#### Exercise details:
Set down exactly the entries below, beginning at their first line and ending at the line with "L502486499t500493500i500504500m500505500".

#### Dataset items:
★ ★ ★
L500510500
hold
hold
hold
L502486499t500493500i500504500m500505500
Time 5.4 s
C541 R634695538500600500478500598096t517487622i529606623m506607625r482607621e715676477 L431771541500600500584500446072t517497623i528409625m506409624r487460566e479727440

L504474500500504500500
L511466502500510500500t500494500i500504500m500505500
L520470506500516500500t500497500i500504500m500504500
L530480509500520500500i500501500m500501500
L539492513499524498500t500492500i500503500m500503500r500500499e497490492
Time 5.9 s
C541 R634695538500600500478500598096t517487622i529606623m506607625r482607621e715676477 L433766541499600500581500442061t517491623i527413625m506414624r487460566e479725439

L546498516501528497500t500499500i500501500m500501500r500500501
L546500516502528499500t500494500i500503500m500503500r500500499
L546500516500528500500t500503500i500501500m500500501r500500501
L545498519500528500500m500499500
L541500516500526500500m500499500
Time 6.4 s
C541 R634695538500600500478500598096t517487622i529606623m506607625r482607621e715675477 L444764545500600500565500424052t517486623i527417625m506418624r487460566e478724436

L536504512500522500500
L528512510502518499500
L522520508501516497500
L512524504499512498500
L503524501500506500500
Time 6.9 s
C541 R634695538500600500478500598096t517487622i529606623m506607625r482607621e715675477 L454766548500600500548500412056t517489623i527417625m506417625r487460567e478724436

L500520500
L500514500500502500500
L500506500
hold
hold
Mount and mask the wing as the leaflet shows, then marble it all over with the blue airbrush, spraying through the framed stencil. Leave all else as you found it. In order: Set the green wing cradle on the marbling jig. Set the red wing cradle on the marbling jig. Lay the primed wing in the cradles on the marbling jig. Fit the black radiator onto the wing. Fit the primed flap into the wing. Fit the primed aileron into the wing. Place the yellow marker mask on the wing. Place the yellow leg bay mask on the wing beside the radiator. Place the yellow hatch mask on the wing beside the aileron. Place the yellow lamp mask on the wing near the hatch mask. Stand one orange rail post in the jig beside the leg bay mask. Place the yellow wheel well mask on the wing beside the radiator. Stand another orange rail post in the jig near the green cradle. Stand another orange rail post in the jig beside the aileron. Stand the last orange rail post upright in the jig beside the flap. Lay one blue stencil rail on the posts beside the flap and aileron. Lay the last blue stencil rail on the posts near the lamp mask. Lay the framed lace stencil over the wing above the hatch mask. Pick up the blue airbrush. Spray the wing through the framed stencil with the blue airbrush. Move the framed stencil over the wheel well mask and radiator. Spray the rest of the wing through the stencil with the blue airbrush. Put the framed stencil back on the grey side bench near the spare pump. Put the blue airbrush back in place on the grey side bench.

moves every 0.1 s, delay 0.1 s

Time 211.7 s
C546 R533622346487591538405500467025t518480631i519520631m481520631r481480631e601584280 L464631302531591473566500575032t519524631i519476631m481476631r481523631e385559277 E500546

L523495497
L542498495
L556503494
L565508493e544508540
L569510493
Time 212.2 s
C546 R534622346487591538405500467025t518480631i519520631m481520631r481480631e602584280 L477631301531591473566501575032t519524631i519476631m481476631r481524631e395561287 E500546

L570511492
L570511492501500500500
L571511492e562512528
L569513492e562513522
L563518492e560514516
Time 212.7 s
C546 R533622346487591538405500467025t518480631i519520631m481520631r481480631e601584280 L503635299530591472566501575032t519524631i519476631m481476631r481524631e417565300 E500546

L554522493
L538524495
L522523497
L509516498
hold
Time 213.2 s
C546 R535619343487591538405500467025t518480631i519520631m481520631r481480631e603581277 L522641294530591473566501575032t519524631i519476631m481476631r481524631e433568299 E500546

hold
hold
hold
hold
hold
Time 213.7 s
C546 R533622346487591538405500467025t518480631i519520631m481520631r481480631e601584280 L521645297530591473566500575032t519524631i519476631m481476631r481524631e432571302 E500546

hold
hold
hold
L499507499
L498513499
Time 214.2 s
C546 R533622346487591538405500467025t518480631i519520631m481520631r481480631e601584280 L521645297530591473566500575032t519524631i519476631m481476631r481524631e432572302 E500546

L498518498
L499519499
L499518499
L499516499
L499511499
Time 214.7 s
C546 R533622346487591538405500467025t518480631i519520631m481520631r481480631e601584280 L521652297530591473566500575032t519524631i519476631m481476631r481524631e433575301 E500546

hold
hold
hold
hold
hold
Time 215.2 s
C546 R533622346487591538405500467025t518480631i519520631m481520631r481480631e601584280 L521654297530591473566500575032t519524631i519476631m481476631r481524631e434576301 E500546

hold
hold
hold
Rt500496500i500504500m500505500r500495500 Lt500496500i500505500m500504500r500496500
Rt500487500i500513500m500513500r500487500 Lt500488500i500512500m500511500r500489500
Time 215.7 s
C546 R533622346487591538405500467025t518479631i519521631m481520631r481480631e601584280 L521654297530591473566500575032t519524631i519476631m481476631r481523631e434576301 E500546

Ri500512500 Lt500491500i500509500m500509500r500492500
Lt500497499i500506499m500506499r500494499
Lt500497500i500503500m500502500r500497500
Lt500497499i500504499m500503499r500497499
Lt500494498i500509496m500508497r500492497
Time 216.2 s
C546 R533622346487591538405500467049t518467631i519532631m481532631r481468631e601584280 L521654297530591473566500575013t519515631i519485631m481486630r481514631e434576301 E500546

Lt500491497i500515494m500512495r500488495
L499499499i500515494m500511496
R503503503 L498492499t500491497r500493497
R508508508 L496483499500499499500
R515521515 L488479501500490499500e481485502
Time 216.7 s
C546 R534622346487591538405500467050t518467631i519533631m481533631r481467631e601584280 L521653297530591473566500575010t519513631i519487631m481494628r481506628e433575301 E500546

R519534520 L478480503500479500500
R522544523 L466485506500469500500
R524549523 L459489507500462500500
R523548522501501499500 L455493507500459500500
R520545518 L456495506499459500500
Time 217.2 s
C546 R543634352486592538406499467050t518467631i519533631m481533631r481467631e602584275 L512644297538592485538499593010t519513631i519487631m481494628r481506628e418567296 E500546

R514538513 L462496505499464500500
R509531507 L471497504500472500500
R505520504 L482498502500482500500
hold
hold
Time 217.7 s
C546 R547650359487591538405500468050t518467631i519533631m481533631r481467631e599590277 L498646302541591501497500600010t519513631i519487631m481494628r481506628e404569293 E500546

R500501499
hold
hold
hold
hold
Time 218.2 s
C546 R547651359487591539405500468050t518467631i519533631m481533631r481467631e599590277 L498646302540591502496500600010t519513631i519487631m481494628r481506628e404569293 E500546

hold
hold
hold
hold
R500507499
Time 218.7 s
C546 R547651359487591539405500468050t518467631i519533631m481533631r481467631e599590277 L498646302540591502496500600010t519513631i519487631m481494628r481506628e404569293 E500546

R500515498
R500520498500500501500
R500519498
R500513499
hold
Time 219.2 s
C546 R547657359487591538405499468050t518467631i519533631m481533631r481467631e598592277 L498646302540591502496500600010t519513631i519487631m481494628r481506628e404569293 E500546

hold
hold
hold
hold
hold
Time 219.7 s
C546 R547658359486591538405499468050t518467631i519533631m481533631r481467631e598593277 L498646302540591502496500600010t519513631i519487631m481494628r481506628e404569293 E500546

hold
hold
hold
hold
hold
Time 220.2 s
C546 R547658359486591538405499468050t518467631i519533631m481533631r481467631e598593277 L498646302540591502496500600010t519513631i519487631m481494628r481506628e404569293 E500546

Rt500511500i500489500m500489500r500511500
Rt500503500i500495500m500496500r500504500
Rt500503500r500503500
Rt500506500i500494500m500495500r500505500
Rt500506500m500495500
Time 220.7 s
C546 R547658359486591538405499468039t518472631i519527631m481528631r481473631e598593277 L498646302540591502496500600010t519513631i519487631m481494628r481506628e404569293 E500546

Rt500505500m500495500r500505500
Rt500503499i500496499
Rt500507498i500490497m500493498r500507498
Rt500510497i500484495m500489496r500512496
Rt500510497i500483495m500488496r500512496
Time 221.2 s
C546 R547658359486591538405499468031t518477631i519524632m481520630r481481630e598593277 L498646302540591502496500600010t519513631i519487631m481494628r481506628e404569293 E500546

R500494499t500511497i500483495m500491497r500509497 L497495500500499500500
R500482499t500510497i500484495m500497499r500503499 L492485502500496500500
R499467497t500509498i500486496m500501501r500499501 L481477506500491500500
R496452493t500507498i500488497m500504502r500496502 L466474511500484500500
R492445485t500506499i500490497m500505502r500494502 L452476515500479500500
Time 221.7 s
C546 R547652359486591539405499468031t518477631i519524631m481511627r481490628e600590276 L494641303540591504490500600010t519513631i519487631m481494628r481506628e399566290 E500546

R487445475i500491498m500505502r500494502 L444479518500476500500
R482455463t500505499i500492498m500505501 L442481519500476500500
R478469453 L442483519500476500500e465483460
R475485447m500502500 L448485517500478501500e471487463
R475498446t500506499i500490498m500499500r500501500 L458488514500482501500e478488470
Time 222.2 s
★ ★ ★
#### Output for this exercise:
L500510500
hold
hold
hold
L502486499t500493500i500504500m500505500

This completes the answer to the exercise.